RUMAH ADAT SEBAGAI PUSAT DALAM POLA RUANG LUHUR KAMPUNG ADAT KRANGGAN Di KOTA BEKASI
DOI:
https://doi.org/10.31848/arcade.v9i4.4354Abstrak
Kampung Adat Kranggan merupakan salah satu kampung adat di Kota Bekasi yang memiliki kekuatan dalam mempertahankan ruang tradisi budayanya di tengah dinamika perkembangan ruang kota. Faktor-faktor yang membuat Kampung Kranggan eksis adalah aspek kesejarahan, pengetahuan warisan leluhur, rumah adat, dan pewaris, atau aktor pelaku ruangnya yang disebut Kokolot. Masyarakat adat Kranggan berpegang pada filosofi Opat Mandahap Kalima Pancer yang merupakan pemahaman tatanan ruang yang bertitik tolak dari keberadaan manusia terhadap lingkungan hidupnya.
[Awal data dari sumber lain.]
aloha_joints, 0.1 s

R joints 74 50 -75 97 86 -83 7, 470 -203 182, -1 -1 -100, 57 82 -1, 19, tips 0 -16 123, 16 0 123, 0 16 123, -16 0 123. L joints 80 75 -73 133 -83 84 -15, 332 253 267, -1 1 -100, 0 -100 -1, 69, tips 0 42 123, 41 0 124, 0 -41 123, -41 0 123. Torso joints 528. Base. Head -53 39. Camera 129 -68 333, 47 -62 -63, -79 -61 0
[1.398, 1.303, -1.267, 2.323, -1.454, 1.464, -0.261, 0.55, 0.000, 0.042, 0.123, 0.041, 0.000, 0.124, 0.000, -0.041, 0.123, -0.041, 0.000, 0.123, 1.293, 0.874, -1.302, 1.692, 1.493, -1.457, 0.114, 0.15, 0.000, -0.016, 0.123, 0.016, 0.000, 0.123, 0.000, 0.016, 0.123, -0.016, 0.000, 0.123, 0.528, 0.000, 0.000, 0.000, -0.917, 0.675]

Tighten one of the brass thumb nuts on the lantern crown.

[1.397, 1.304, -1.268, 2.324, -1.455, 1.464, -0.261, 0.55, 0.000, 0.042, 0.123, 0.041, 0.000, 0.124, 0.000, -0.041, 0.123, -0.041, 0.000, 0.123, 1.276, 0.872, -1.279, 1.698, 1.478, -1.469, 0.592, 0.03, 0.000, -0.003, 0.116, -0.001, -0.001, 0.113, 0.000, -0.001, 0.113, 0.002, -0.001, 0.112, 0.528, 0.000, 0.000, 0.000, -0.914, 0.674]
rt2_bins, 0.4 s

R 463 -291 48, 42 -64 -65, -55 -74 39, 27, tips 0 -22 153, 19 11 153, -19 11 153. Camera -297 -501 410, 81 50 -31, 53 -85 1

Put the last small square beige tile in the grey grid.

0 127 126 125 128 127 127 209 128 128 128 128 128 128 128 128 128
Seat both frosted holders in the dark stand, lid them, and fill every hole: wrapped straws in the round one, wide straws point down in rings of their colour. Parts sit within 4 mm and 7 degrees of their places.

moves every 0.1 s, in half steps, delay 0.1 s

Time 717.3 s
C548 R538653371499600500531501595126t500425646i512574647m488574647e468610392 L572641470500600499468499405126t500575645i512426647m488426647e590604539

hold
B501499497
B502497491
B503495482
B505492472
Penelitian ini bertujuan untuk mengetahui bagaimana pola keruangan, rumah adat sebagai pusat tata adat, dan tata ruang kampung dalam filosofis Opat Mandahap Kalima Pancer. Penelitian ini menggunakan metode kualitatif dengan pendekatan fenomenologi, yang menekankan pada pengamatan, esensi di balik eksistensi, realitas di balik kenampakan, dan noema di balik fenomena yang nampak. Berdasarkan pada analisis induktif, hasil penelitian ini menemukan kegeniusan lokal yaitu ruang luhur khas Kampung Kranggan. Dimana varian luhur, merupakan pola ruang Kampung Kranggan yang terdiri dari hirarkis antara pusat atau pancer yaitu wilayah rumah adat Sepuh Agung, dan sub-sub pusat yaitu rumah-rumah adat Para Kokolot. Pola Keruangan ini, beririsan dengan perilaku keruangan oleh para kokolot sebagai pancer dalam ritual adat dan aktivitas keseharian. Oleh sebab itu pengetahuan lokal ruang luhur merupakan jiwa ruang yang terkandung nilai-makna, kepatuhan, kesepakatan dan kekerabatan yang merupakan modal ruang budaya Kampung Adat Kranggan.